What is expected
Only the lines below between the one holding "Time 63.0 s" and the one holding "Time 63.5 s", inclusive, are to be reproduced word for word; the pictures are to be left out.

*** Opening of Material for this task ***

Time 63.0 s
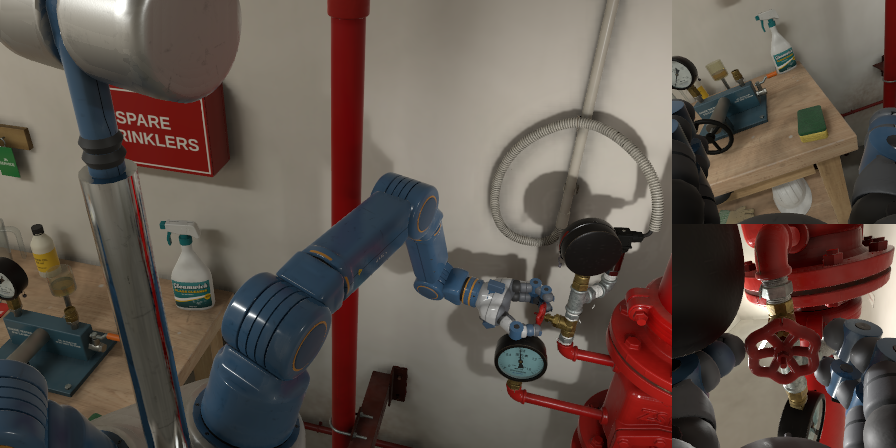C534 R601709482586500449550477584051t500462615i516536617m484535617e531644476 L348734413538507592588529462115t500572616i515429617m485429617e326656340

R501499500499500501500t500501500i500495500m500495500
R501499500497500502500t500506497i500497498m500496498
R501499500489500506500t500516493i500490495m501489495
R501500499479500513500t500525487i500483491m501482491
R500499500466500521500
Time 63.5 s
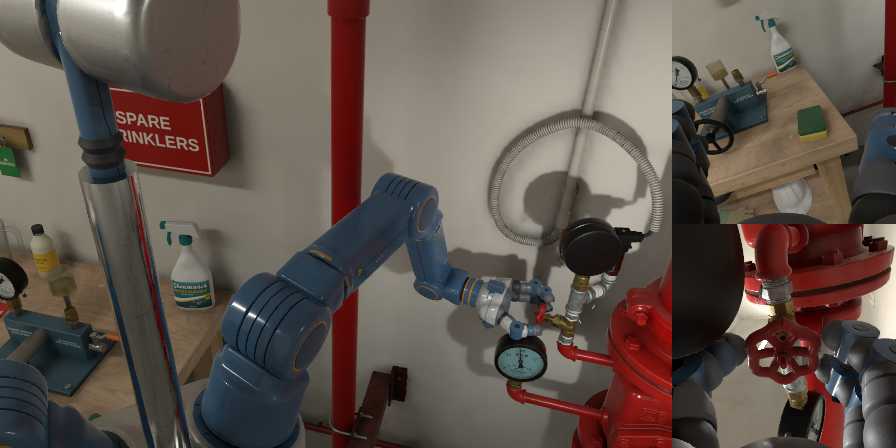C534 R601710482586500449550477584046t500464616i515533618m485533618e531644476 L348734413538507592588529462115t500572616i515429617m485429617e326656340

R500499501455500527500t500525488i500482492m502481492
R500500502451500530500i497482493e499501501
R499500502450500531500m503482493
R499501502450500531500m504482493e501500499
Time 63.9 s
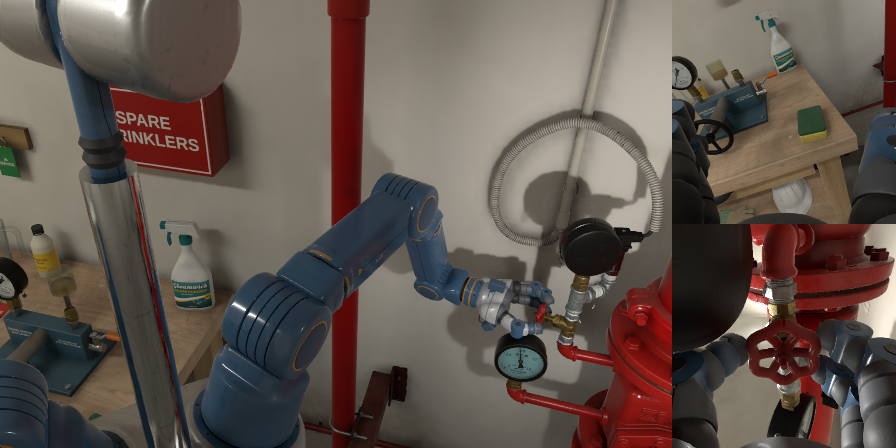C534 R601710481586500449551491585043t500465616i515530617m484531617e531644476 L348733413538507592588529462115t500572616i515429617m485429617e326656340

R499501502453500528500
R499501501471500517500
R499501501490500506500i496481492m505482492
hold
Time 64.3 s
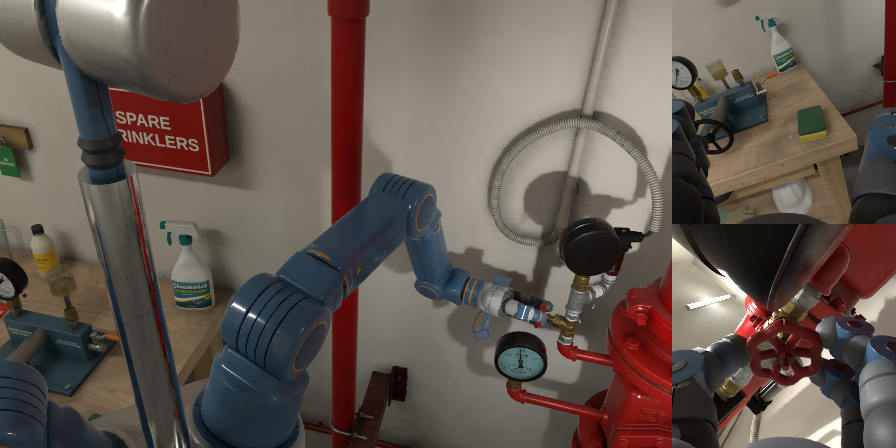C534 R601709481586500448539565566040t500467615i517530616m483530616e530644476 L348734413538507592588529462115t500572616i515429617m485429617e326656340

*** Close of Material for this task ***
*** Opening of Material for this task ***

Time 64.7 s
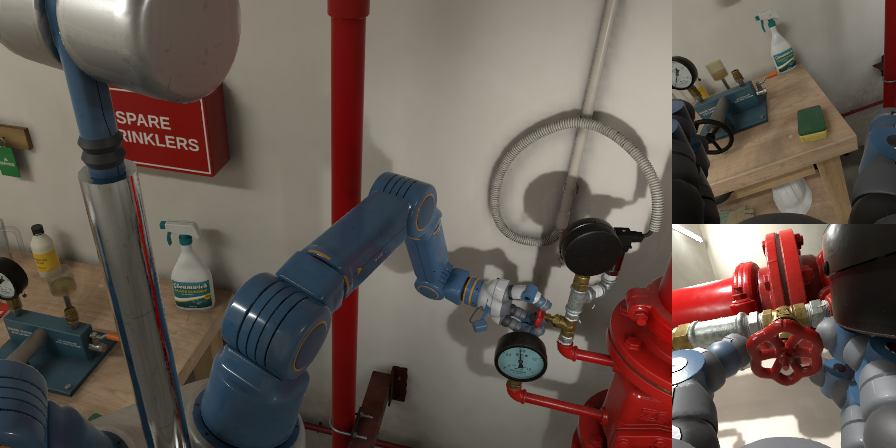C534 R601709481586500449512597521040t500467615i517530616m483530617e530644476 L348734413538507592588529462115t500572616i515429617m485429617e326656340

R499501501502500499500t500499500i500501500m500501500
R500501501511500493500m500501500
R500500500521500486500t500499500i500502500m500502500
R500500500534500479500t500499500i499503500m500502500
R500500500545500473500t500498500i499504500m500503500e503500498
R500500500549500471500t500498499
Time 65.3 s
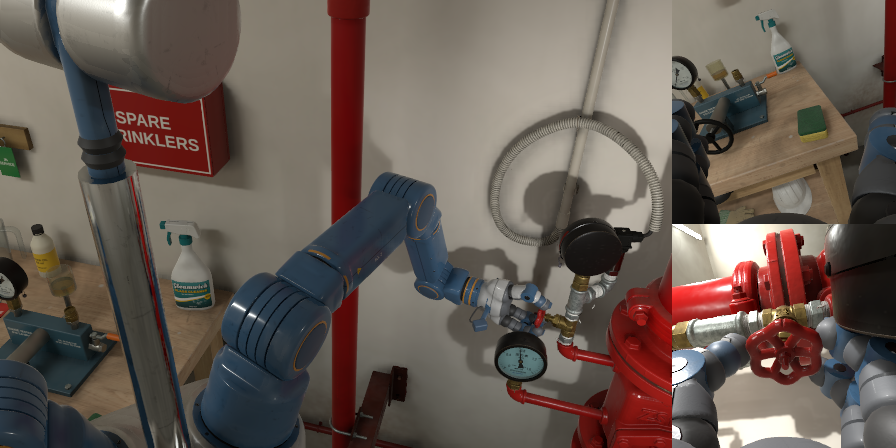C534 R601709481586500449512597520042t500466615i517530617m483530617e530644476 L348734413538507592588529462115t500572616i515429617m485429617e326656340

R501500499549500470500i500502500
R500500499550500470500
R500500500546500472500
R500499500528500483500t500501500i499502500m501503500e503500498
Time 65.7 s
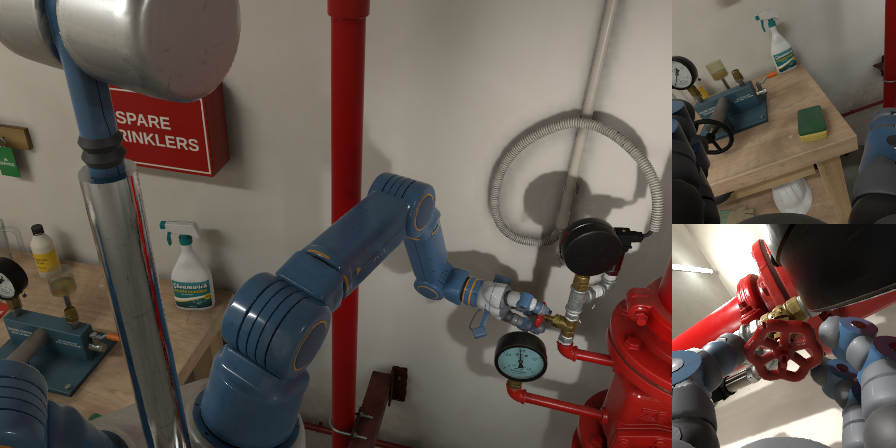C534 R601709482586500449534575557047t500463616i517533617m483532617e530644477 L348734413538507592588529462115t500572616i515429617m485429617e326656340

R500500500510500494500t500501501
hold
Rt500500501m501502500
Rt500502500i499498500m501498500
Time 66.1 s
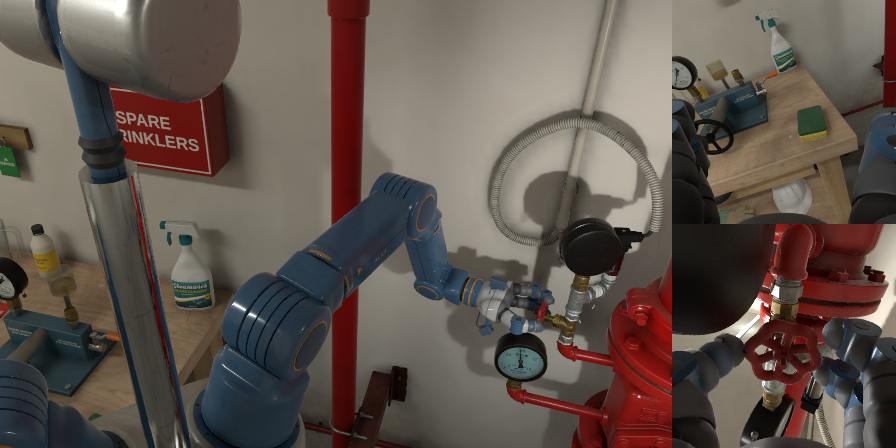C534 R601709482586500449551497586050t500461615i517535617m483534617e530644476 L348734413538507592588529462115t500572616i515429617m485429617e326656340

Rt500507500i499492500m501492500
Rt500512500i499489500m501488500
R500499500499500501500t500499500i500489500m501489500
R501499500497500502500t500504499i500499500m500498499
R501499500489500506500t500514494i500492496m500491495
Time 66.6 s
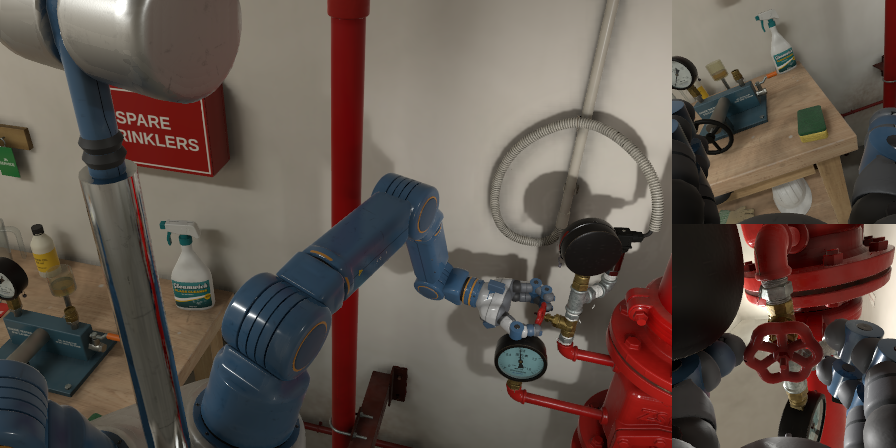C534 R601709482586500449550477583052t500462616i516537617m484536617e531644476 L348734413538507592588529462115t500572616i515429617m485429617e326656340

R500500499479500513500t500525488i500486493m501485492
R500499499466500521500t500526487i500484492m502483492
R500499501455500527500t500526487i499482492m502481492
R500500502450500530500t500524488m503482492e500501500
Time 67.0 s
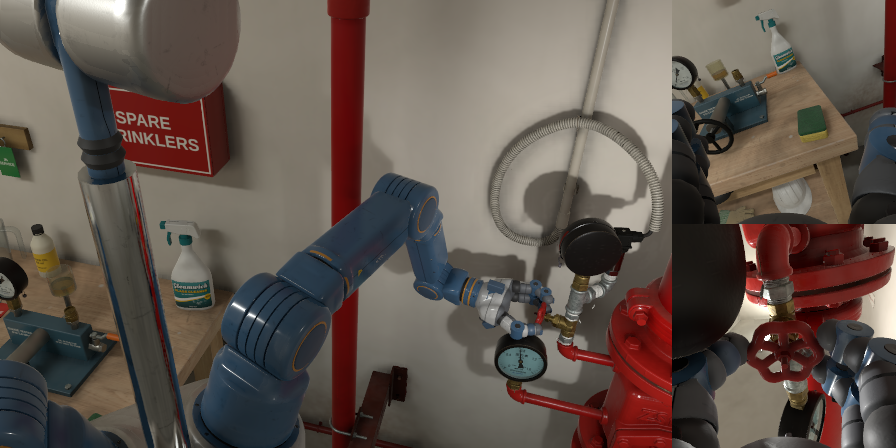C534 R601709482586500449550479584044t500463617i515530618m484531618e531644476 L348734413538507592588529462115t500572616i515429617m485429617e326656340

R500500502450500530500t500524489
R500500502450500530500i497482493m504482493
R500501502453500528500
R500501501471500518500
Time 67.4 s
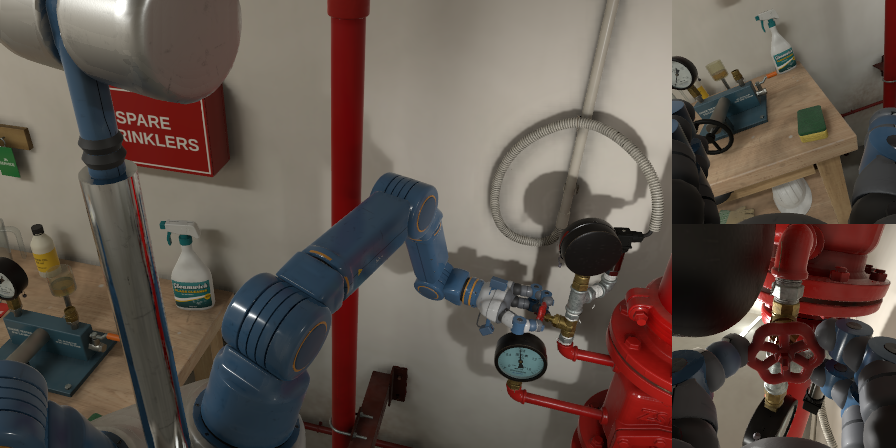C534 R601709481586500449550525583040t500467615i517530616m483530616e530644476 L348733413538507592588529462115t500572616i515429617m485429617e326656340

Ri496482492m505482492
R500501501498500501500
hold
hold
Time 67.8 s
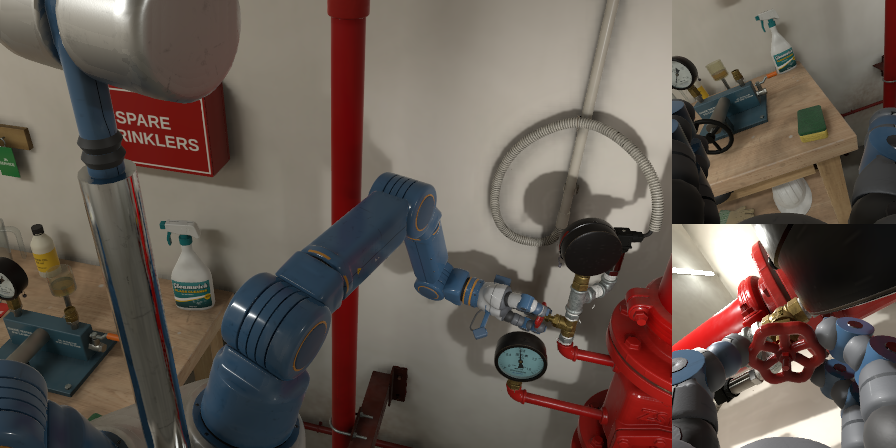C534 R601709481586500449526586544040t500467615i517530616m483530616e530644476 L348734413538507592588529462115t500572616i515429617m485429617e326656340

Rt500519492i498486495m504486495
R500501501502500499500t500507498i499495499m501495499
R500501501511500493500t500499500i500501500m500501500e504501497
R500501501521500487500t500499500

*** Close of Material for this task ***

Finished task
Time 63.0 s
C534 R601709482586500449550477584051t500462615i516536617m484535617e531644476 L348734413538507592588529462115t500572616i515429617m485429617e326656340

R501499500499500501500t500501500i500495500m500495500
R501499500497500502500t500506497i500497498m500496498
R501499500489500506500t500516493i500490495m501489495
R501500499479500513500t500525487i500483491m501482491
R500499500466500521500
Time 63.5 s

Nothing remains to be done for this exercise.